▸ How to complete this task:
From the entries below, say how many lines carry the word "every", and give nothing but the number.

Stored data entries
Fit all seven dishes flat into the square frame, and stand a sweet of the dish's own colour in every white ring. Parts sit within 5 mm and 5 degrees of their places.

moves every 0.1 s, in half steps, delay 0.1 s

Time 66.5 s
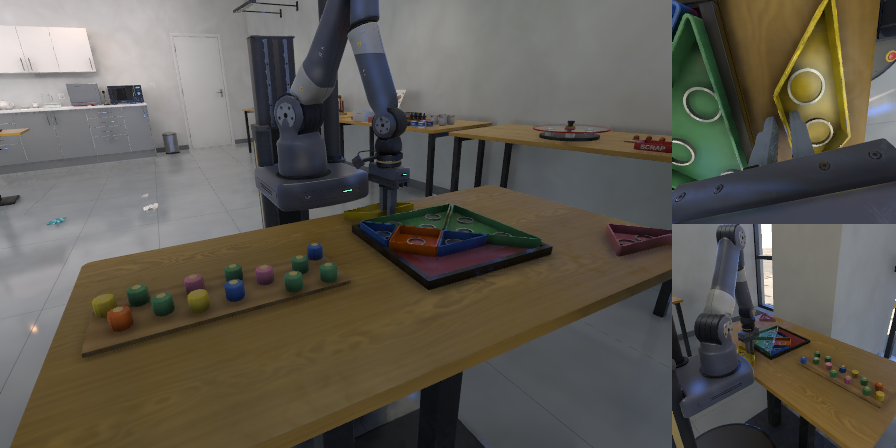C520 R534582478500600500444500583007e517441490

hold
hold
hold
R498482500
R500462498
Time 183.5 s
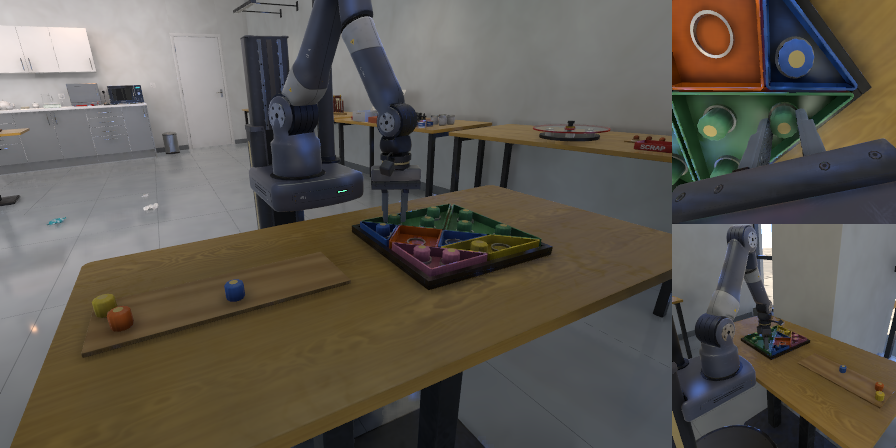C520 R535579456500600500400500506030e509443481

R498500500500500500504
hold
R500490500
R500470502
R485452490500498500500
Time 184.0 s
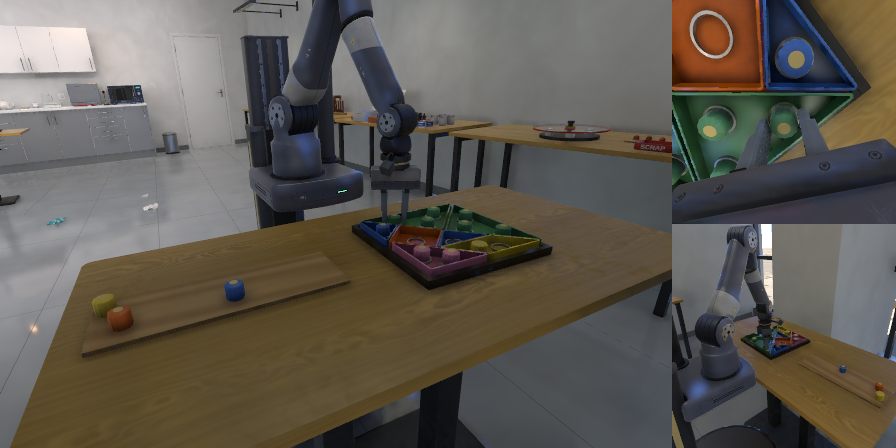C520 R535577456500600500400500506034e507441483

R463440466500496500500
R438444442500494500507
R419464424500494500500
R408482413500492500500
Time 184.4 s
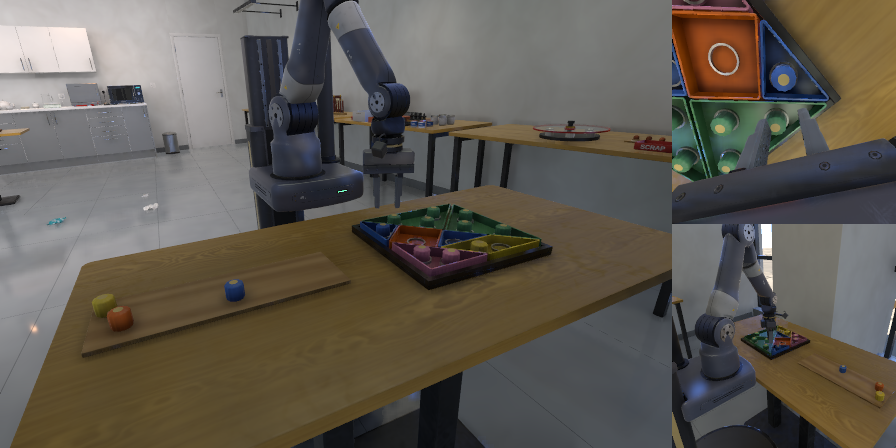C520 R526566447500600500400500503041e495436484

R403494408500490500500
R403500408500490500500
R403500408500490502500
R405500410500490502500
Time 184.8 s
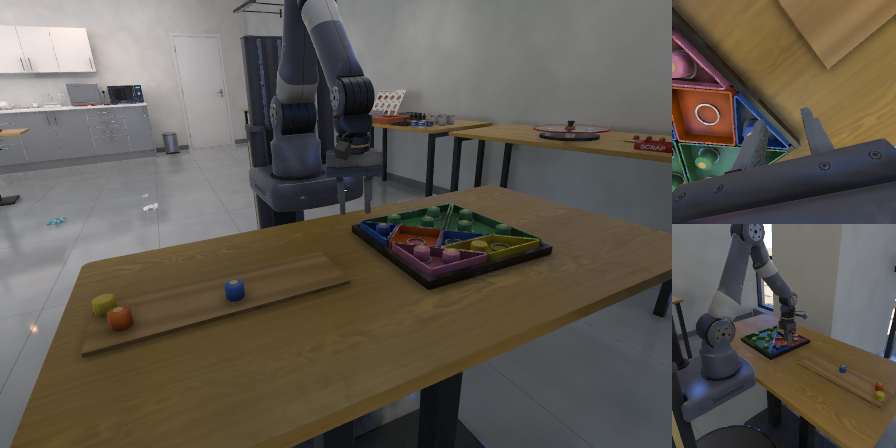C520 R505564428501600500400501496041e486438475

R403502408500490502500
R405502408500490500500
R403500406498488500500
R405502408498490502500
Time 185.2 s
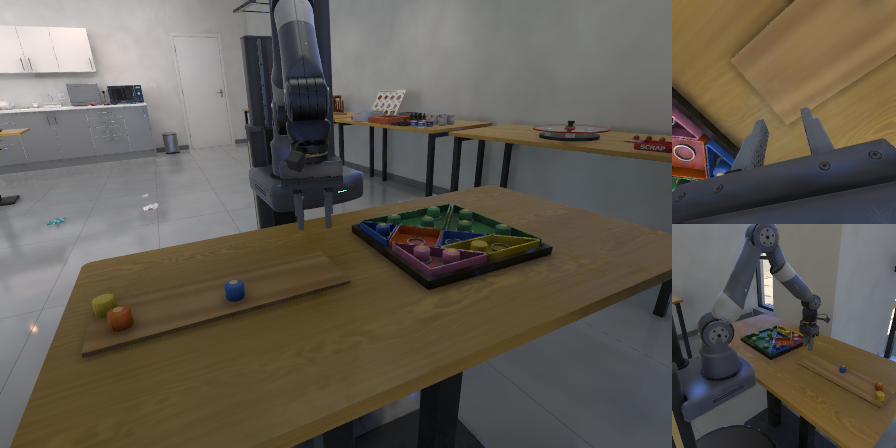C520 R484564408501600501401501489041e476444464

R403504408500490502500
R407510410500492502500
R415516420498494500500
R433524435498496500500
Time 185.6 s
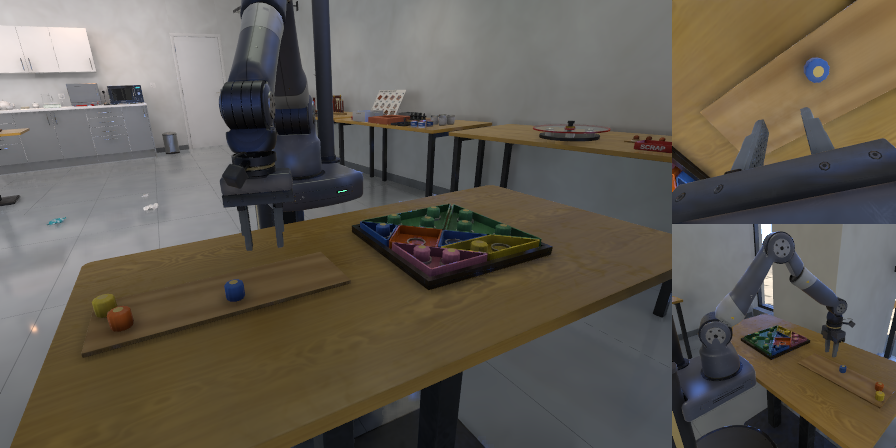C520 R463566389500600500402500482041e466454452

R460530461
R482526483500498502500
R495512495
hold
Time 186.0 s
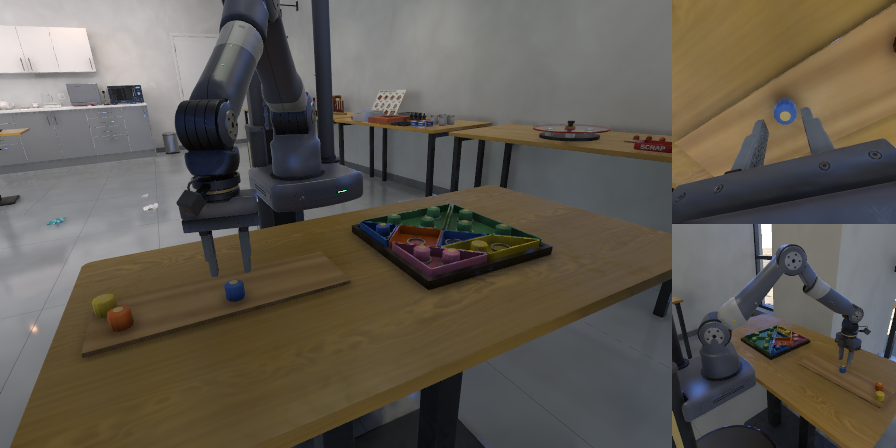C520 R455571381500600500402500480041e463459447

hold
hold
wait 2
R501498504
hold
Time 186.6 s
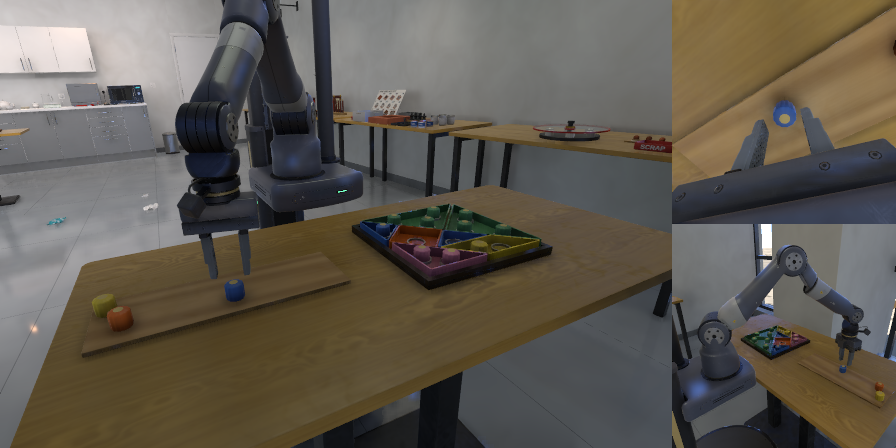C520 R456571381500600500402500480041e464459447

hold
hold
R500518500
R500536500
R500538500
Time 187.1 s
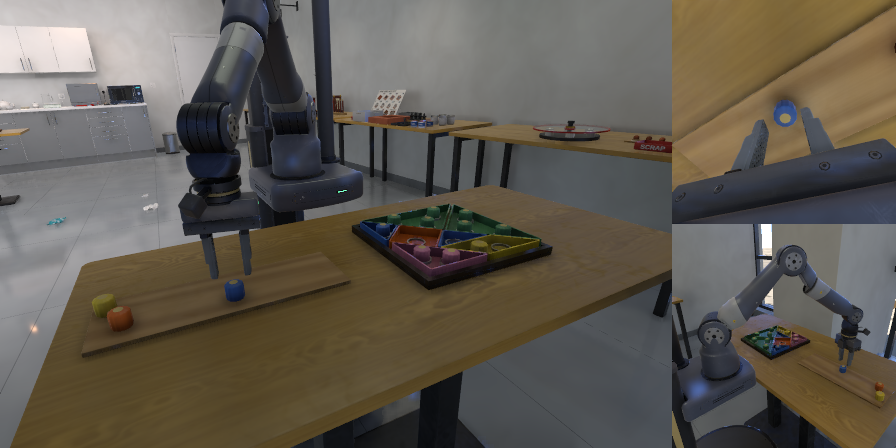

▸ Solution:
2